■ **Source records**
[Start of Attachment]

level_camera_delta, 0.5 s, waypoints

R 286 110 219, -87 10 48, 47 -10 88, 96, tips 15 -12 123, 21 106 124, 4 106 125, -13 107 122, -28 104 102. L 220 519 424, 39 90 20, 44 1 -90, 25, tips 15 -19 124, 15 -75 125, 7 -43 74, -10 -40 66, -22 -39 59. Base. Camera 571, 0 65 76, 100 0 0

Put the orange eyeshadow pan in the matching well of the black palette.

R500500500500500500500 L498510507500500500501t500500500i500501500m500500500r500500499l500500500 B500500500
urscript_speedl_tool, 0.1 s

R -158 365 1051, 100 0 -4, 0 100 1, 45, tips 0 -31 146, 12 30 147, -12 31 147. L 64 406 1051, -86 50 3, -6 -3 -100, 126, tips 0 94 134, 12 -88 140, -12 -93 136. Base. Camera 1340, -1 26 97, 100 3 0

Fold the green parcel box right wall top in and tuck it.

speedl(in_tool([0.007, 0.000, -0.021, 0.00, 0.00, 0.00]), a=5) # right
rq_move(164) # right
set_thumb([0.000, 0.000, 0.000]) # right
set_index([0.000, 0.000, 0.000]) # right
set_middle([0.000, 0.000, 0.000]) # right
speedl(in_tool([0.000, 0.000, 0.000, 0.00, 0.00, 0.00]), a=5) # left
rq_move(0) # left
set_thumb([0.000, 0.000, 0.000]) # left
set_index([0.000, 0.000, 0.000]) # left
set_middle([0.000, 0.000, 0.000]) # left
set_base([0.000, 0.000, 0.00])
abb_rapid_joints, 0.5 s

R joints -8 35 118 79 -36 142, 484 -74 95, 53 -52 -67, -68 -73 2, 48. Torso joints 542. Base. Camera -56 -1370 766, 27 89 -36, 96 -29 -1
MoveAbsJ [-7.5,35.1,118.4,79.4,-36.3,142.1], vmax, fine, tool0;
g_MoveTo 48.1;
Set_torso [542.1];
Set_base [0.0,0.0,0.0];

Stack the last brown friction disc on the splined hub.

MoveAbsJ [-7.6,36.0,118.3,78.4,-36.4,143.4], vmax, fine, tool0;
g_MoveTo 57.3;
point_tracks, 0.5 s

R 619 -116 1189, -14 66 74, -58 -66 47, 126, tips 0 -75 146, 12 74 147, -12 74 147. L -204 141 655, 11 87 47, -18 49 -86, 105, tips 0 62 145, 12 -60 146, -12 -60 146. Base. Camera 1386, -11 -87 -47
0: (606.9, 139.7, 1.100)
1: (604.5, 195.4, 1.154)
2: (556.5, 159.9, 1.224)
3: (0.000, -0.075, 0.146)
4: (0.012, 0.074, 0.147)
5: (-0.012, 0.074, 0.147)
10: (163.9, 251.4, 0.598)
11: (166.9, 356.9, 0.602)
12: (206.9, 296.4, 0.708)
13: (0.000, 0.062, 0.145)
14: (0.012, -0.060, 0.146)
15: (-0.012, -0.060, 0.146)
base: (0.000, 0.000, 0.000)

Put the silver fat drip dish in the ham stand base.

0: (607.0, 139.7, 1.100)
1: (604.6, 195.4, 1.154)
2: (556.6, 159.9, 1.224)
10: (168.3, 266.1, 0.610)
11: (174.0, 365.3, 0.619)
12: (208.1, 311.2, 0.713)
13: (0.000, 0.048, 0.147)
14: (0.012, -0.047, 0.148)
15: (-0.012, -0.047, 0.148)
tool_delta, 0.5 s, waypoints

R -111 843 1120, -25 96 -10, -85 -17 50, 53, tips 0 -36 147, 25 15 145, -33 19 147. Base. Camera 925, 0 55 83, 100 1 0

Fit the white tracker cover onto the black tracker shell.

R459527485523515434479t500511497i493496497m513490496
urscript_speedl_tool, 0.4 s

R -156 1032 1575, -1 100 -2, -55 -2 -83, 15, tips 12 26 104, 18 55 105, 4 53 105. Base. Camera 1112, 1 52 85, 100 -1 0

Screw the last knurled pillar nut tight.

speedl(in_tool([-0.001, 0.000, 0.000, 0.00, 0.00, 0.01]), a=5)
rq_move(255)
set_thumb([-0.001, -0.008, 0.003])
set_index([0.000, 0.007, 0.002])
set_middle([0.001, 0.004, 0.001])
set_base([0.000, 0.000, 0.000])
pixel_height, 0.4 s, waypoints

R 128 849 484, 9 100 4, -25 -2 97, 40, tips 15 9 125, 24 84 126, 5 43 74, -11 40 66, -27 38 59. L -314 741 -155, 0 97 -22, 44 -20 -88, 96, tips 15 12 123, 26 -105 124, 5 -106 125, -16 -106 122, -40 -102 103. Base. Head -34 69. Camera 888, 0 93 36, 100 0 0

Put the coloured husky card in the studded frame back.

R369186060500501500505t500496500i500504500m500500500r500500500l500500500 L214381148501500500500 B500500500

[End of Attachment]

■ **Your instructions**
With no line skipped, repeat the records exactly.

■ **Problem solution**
level_camera_delta, 0.5 s, waypoints

R 286 110 219, -87 10 48, 47 -10 88, 96, tips 15 -12 123, 21 106 124, 4 106 125, -13 107 122, -28 104 102. L 220 519 424, 39 90 20, 44 1 -90, 25, tips 15 -19 124, 15 -75 125, 7 -43 74, -10 -40 66, -22 -39 59. Base. Camera 571, 0 65 76, 100 0 0

Put the orange eyeshadow pan in the matching well of the black palette.

R500500500500500500500 L498510507500500500501t500500500i500501500m500500500r500500499l500500500 B500500500
urscript_speedl_tool, 0.1 s

R -158 365 1051, 100 0 -4, 0 100 1, 45, tips 0 -31 146, 12 30 147, -12 31 147. L 64 406 1051, -86 50 3, -6 -3 -100, 126, tips 0 94 134, 12 -88 140, -12 -93 136. Base. Camera 1340, -1 26 97, 100 3 0

Fold the green parcel box right wall top in and tuck it.

speedl(in_tool([0.007, 0.000, -0.021, 0.00, 0.00, 0.00]), a=5) # right
rq_move(164) # right
set_thumb([0.000, 0.000, 0.000]) # right
set_index([0.000, 0.000, 0.000]) # right
set_middle([0.000, 0.000, 0.000]) # right
speedl(in_tool([0.000, 0.000, 0.000, 0.00, 0.00, 0.00]), a=5) # left
rq_move(0) # left
set_thumb([0.000, 0.000, 0.000]) # left
set_index([0.000, 0.000, 0.000]) # left
set_middle([0.000, 0.000, 0.000]) # left
set_base([0.000, 0.000, 0.00])
abb_rapid_joints, 0.5 s

R joints -8 35 118 79 -36 142, 484 -74 95, 53 -52 -67, -68 -73 2, 48. Torso joints 542. Base. Camera -56 -1370 766, 27 89 -36, 96 -29 -1
MoveAbsJ [-7.5,35.1,118.4,79.4,-36.3,142.1], vmax, fine, tool0;
g_MoveTo 48.1;
Set_torso [542.1];
Set_base [0.0,0.0,0.0];

Stack the last brown friction disc on the splined hub.

MoveAbsJ [-7.6,36.0,118.3,78.4,-36.4,143.4], vmax, fine, tool0;
g_MoveTo 57.3;
point_tracks, 0.5 s

R 619 -116 1189, -14 66 74, -58 -66 47, 126, tips 0 -75 146, 12 74 147, -12 74 147. L -204 141 655, 11 87 47, -18 49 -86, 105, tips 0 62 145, 12 -60 146, -12 -60 146. Base. Camera 1386, -11 -87 -47
0: (606.9, 139.7, 1.100)
1: (604.5, 195.4, 1.154)
2: (556.5, 159.9, 1.224)
3: (0.000, -0.075, 0.146)
4: (0.012, 0.074, 0.147)
5: (-0.012, 0.074, 0.147)
10: (163.9, 251.4, 0.598)
11: (166.9, 356.9, 0.602)
12: (206.9, 296.4, 0.708)
13: (0.000, 0.062, 0.145)
14: (0.012, -0.060, 0.146)
15: (-0.012, -0.060, 0.146)
base: (0.000, 0.000, 0.000)

Put the silver fat drip dish in the ham stand base.

0: (607.0, 139.7, 1.100)
1: (604.6, 195.4, 1.154)
2: (556.6, 159.9, 1.224)
10: (168.3, 266.1, 0.610)
11: (174.0, 365.3, 0.619)
12: (208.1, 311.2, 0.713)
13: (0.000, 0.048, 0.147)
14: (0.012, -0.047, 0.148)
15: (-0.012, -0.047, 0.148)
tool_delta, 0.5 s, waypoints

R -111 843 1120, -25 96 -10, -85 -17 50, 53, tips 0 -36 147, 25 15 145, -33 19 147. Base. Camera 925, 0 55 83, 100 1 0

Fit the white tracker cover onto the black tracker shell.

R459527485523515434479t500511497i493496497m513490496
urscript_speedl_tool, 0.4 s

R -156 1032 1575, -1 100 -2, -55 -2 -83, 15, tips 12 26 104, 18 55 105, 4 53 105. Base. Camera 1112, 1 52 85, 100 -1 0

Screw the last knurled pillar nut tight.

speedl(in_tool([-0.001, 0.000, 0.000, 0.00, 0.00, 0.01]), a=5)
rq_move(255)
set_thumb([-0.001, -0.008, 0.003])
set_index([0.000, 0.007, 0.002])
set_middle([0.001, 0.004, 0.001])
set_base([0.000, 0.000, 0.000])
pixel_height, 0.4 s, waypoints

R 128 849 484, 9 100 4, -25 -2 97, 40, tips 15 9 125, 24 84 126, 5 43 74, -11 40 66, -27 38 59. L -314 741 -155, 0 97 -22, 44 -20 -88, 96, tips 15 12 123, 26 -105 124, 5 -106 125, -16 -106 122, -40 -102 103. Base. Head -34 69. Camera 888, 0 93 36, 100 0 0

Put the coloured husky card in the studded frame back.

R369186060500501500505t500496500i500504500m500500500r500500500l500500500 L214381148501500500500 B500500500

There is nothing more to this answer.